Ihr Smartphone. Ihr Auto. Ihr KI-Rechenzentrum. Alles wird von einem Chip angetrieben, der nur 20 Mikrometer dünn ist, dünner als ein menschliches Haar. Hier erfahren Sie, was wir bei Infineon hinter den Kulissen gesehen haben.
Letzte Woche besuchte unsere EMBA-Delegation der Zhejiang University, die im Rahmen unseres akademischen Reiseprogramms gemeinsam mit der Munich Business School unterwegs war, die Infineon Technologies AG in Neubiberg. Was wir dort vorfanden: ein Unternehmen, das im Alltag unsichtbar ist, auf das man aber nicht verzichten kann.
Das hat uns wirklich umgehauen:
- KI ist stromhungrig, im wahrsten Sinne des Wortes. Jeder Durchbruch im Bereich der KI basiert in erster Linie auf Strom. Die Halbleiter von Infineon übernehmen die Stromumwandlung über den Gesamten Weg: vom Stromnetz bis hin zum Prozessorkern.
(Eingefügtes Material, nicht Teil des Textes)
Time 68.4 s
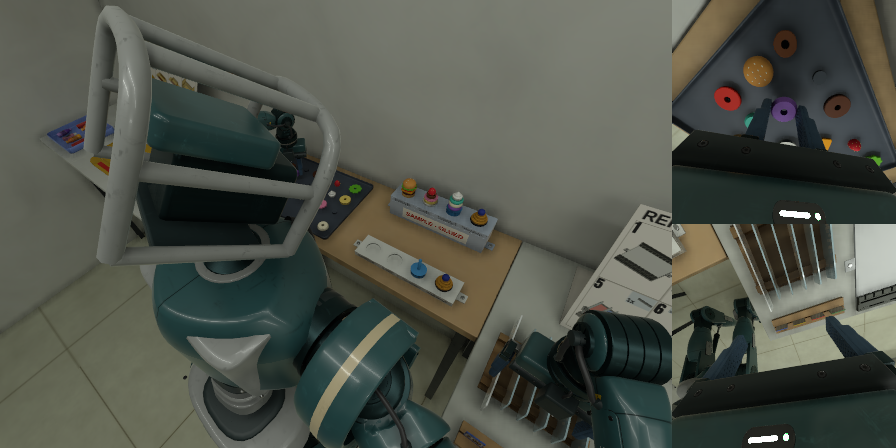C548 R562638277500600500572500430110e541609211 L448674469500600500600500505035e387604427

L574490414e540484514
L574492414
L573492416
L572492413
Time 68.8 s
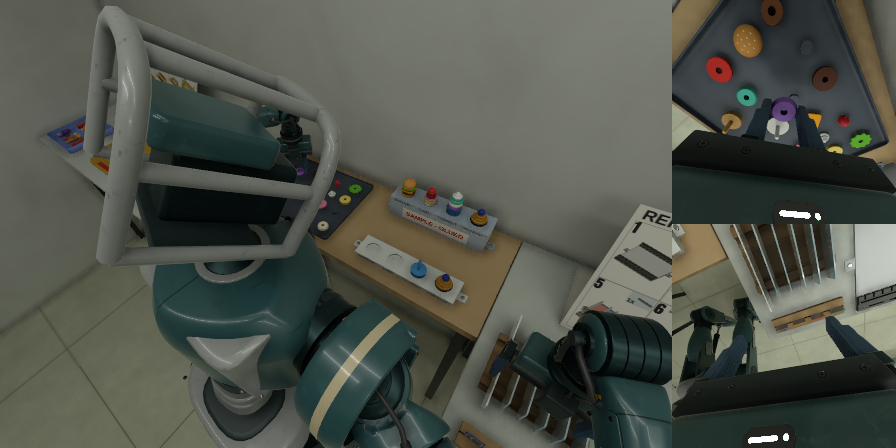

Ohne effiziente Stromversorgung keine KI.
- Mit Algorithmen gegen das Chaos: Globale Lieferketten sind von Natur aus unbeständig. Infineon begegnet diesem Problem mit KI, Deep Learning und prädiktiver Analytik. So wird der berüchtigte „Bullwhip-Effekt“ gezähmt und Unvorhersehbarkeit in Agilität verwandelt.
- Eine Fabrik. Weltweit. Vergessen Sie isolierte Werke. Infineon betreibt seine Produktionsstätten, Vertriebszentren und Partner als eine einzige „Global Virtual Factory“ und verlagert die Produktion weltweit in Echtzeit. Der Kapazitätsvertrag mit Hyundai und Kia sichert die Versorgung bis 2030.
- 20 Mikrometer, die alles verändern: Der 300-mm-Silizium-Leistungswafer von Infineon ist nur 20 Mikrometer dünn, dünner als Papier, und reduziert dennoch die Leistungsverluste um mehr als 15 %. Das ist Ingenieurskunst an der Grenze der Physik.
- Überall, oft unbemerkt: Elektrofahrzeuge. Zahlungskarten. Das Mikrofon in Ihren Ohrhörern. Infineon ist weltweit führend bei Halbleitern für die Automobilindustrie, Leistungshalbleitern und Sicherheits-ICs. Zudem entwickelt Infineon bereits Post-Quanten-Kryptografie, um die digitale Welt von morgen zu schützen.
Ein riesiges Dankeschön an unsere Gastgeber bei Infineon für einen Tag, der unsere Sichtweise auf die Technologie, die hinter allem steckt, was wir berühren, grundlegend verändert hat. Vielen Dank auch an unsere Freunde von der Zhejiang Universität für ihren Besuch bei uns. Es war uns eine Freude, euch in München begrüßen zu dürfen!